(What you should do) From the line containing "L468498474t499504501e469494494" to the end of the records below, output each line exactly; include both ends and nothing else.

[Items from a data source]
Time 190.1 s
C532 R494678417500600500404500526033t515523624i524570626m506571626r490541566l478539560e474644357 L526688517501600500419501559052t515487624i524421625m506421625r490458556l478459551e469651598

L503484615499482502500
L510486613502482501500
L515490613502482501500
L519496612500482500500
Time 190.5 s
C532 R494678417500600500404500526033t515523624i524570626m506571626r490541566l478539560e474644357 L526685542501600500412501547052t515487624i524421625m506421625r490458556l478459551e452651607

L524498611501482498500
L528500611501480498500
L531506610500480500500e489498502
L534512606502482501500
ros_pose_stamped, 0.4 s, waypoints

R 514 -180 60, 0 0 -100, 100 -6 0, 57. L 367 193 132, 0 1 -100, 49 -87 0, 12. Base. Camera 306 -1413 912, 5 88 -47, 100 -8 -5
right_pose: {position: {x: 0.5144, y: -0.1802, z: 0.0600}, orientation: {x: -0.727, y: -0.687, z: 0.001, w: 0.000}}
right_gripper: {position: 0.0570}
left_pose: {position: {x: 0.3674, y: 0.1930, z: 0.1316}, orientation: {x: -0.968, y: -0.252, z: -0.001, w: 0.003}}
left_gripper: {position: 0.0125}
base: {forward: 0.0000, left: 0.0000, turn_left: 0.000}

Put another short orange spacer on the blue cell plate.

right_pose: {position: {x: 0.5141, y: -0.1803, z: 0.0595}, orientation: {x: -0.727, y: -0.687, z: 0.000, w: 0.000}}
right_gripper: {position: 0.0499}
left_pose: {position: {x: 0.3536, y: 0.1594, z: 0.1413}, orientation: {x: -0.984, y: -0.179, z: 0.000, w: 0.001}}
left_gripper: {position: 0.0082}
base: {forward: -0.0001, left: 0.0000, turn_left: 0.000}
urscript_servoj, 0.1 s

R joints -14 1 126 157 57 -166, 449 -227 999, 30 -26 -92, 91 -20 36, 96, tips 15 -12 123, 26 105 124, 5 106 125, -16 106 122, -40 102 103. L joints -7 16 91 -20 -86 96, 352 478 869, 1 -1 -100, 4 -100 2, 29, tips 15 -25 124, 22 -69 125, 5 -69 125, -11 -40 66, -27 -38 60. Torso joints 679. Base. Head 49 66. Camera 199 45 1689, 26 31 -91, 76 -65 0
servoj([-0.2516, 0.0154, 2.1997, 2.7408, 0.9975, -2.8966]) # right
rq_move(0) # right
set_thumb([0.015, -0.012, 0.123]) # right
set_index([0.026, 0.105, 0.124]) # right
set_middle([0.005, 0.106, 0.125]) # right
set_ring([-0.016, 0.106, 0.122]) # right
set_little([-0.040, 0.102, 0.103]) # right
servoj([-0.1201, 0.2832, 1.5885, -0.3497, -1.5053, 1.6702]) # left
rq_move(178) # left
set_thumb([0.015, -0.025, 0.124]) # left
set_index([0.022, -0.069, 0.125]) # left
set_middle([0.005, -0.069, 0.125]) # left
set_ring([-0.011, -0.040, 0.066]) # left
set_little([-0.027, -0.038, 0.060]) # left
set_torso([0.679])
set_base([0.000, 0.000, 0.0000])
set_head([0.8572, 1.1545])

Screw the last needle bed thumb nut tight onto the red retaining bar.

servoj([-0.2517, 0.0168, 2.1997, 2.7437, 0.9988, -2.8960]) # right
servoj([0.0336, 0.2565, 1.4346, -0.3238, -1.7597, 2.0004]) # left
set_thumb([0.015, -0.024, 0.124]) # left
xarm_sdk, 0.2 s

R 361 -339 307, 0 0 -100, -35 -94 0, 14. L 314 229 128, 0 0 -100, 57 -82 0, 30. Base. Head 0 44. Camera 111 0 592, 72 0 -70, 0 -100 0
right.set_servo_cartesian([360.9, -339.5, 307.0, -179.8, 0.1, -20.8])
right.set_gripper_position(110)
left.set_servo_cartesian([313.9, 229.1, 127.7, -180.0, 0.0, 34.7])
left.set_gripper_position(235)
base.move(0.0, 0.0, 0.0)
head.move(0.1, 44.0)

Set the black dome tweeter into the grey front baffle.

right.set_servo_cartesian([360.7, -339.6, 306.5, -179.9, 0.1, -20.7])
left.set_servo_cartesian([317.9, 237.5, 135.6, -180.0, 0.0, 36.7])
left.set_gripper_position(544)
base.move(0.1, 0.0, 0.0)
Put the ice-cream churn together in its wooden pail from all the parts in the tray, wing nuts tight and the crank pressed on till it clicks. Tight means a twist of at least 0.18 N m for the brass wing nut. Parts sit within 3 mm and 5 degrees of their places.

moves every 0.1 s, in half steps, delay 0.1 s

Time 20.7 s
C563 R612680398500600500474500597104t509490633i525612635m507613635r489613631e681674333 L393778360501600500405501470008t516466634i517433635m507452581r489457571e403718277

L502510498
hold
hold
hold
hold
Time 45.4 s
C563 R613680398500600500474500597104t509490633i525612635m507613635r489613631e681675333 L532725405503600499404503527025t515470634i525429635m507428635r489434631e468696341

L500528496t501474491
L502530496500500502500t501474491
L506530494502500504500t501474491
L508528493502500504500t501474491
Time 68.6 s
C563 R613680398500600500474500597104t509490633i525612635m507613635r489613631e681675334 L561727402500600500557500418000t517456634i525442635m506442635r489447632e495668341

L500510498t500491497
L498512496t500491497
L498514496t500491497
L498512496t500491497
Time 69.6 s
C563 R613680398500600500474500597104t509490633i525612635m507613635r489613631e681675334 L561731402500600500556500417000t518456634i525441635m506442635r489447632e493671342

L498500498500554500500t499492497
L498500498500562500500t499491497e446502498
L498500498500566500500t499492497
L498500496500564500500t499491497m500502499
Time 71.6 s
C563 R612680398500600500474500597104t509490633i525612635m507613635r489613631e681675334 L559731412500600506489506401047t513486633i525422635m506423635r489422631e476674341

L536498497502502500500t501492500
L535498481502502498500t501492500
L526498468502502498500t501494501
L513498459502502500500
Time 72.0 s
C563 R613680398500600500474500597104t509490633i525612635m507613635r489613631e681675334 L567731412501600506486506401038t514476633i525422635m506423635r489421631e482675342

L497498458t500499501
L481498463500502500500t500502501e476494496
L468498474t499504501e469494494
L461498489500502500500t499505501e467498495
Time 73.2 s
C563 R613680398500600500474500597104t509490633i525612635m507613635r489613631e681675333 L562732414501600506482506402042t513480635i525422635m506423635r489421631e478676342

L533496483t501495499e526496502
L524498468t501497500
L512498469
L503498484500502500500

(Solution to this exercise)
L468498474t499504501e469494494
L461498489500502500500t499505501e467498495
Time 73.2 s
C563 R613680398500600500474500597104t509490633i525612635m507613635r489613631e681675333 L562732414501600506482506402042t513480635i525422635m506423635r489421631e478676342

L533496483t501495499e526496502
L524498468t501497500
L512498469
L503498484500502500500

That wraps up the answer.